The constant currency trading profit improved by 10% during the year as margins improved. Adjusted earnings
per share (EPSA) saw a 9% improvement on a constant currency basis.
Smith & Nephew financial results in 2015
Source: Smith & Nephew investor presentation
Looking at the reported results and with Smith & Nephew’s reporting currency being the US dollar, currency
headwinds are not surprising. At the same time the group has around half its revenue in the US where it is
currency neutral.
Reported revenue was flat due to an 8% currency headwind but trading profit saw a 4% gain and EPSA
increased by 2% to US$0.851. Clearly the margin improvement managed to offset the currency headwind in
2015.
The group’s trading margin at 23.7% compares to 22.9% in 2014 and looking further back the margin was 22.7%
in 2013. Margin expansion was driven by ArthoCare synergies and “group optimisation.”
Margin expansion drove the 2015 results
Source Smith & Nephew investor presentation
The balance sheet improved in 2015 as free cash flow more than doubled to US$672m from US$308m in
2014. Trading cash flow improved to US$936m from US$781m in 2014.

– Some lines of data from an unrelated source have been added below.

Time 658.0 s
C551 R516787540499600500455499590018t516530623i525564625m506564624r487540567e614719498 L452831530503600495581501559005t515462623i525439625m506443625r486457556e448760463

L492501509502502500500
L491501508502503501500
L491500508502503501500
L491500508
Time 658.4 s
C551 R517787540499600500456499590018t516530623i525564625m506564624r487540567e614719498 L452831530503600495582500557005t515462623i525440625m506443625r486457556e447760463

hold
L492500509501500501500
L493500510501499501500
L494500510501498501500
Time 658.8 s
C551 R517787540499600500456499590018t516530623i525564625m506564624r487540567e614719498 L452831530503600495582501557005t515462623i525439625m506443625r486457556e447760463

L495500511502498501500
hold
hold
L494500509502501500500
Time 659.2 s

This helped push net debt down to US$1.36bn at the end of the year versus US$1.61bn at the start of
2015. This compares to net debt of only US$253m at the end of 2013 and reflects the purchase cost of
ArthoCare in 2014.
Smith & Nephew’s balance sheet improved in 2015
Source: Smith & Nephew investor presentation
Smith & Nephew has a solid track record with acquisitions and to date the ArthoCare takeover is going as
planned. Having a greater product line-up to sell to hospitals helps to create revenue and cost synergies.
Smith & Nephew’s recent large deals have paid off
Source: Smith & Nephew investor presentation
Summary and valuation
Smith & Nephew still remains a takeover candidate with possible acquirers being Johnson & Johnson and also
Stryker. This provides potential upside and we know that Stryker previously considered making an offer.

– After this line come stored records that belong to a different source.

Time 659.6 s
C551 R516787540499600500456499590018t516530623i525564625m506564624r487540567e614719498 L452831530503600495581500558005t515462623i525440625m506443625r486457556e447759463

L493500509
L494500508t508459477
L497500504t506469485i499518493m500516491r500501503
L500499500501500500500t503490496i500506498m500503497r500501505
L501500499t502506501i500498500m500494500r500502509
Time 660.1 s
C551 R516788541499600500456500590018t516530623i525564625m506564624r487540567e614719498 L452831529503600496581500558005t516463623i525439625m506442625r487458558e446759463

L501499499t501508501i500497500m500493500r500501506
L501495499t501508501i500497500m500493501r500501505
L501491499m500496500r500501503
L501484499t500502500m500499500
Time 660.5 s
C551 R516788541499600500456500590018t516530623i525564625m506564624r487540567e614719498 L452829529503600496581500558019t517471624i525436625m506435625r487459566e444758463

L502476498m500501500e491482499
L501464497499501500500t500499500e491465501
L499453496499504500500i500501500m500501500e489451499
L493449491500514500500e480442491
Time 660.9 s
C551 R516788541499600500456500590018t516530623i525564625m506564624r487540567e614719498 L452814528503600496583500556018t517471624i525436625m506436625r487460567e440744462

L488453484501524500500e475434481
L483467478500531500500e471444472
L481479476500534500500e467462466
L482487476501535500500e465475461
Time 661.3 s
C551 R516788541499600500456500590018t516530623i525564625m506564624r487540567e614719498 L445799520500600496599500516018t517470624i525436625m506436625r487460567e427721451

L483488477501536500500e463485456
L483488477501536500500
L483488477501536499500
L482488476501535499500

The fundamental investment case also remains sound, in our view, with the pace of revenue growth
improving. In 2014 underlying revenue growth was 2% but in 2015 the pace of top line expansion came in at
4%.
Growth is supported by the ageing global demographic and Smith & Nephew’s shift into higher growth
markets. Margin expansion has also bolstered profits growth with adjusted EPS increasing at 8% a year from
2010 to 2014.
Smith & Nephew’s solid track record: 2010 to 2014
Source: Smith & Nephew investor presentation
The full year dividend was increased by 4% to US$0.308 versus the 2% increase in reported EPSA to
US$0.851. The dividend per share was only $0.158 in 2010 and the company has paid a dividend in every year
since 1937.
Against this track record and business outlook we continue to view the investment case as attractive. Further
acquisitions will bolster earnings with Blue Belt Technologies the latest to join the fold.

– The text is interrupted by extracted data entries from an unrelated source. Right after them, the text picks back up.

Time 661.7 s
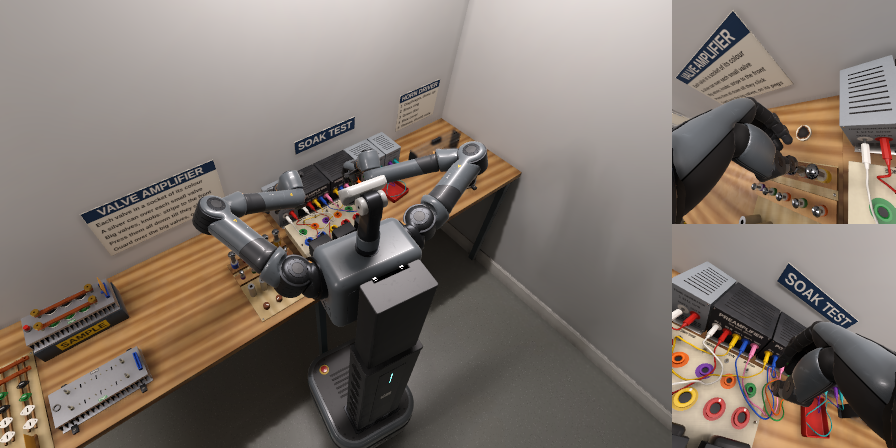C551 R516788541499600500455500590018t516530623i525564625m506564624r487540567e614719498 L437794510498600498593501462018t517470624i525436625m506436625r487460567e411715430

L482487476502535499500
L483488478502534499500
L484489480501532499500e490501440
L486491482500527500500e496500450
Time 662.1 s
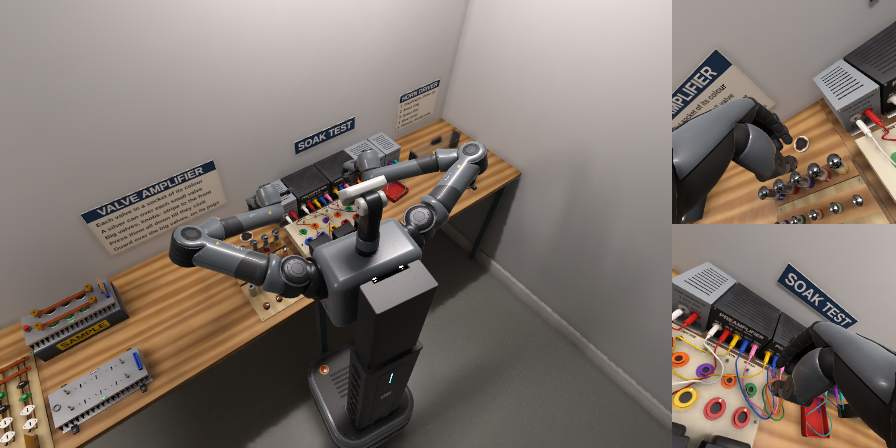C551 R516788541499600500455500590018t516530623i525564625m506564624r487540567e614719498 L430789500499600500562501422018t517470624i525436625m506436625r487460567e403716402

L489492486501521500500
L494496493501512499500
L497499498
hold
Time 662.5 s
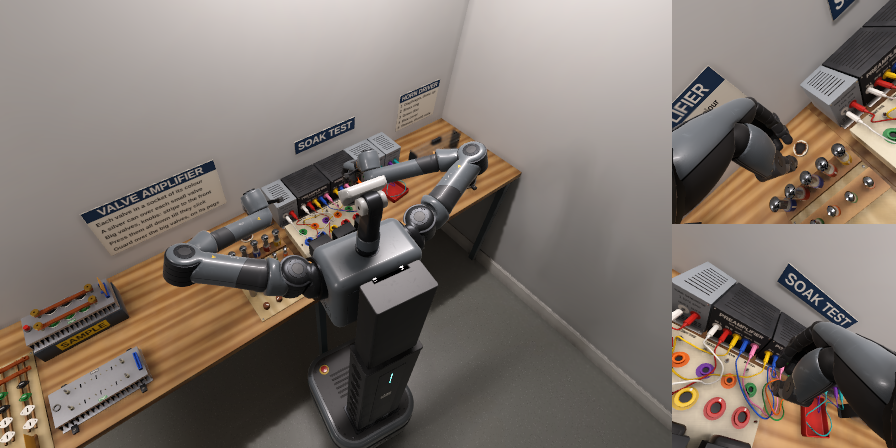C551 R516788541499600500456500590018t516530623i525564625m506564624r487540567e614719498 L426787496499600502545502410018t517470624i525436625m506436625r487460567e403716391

Guidance for 2015 is for further revenue growth and margin improvement with both set to drive through an
increase in adjusted earnings per share. The forecast P/E for 2016 is 18.3X with a forecast yield at 2% (2.7X
covered).
The company offers meaningful value further out with a forecast P/E of 16.4X in 2017 and by 2020 the forecast
falls to around 10X. Market drivers, such as demographics and emerging markets, will support long-term
earnings growth.
Accordingly, Smith & Nephew will remain firmly held in the Fat Prophets portfolio. For members without
exposure we recommend the shares as a buy.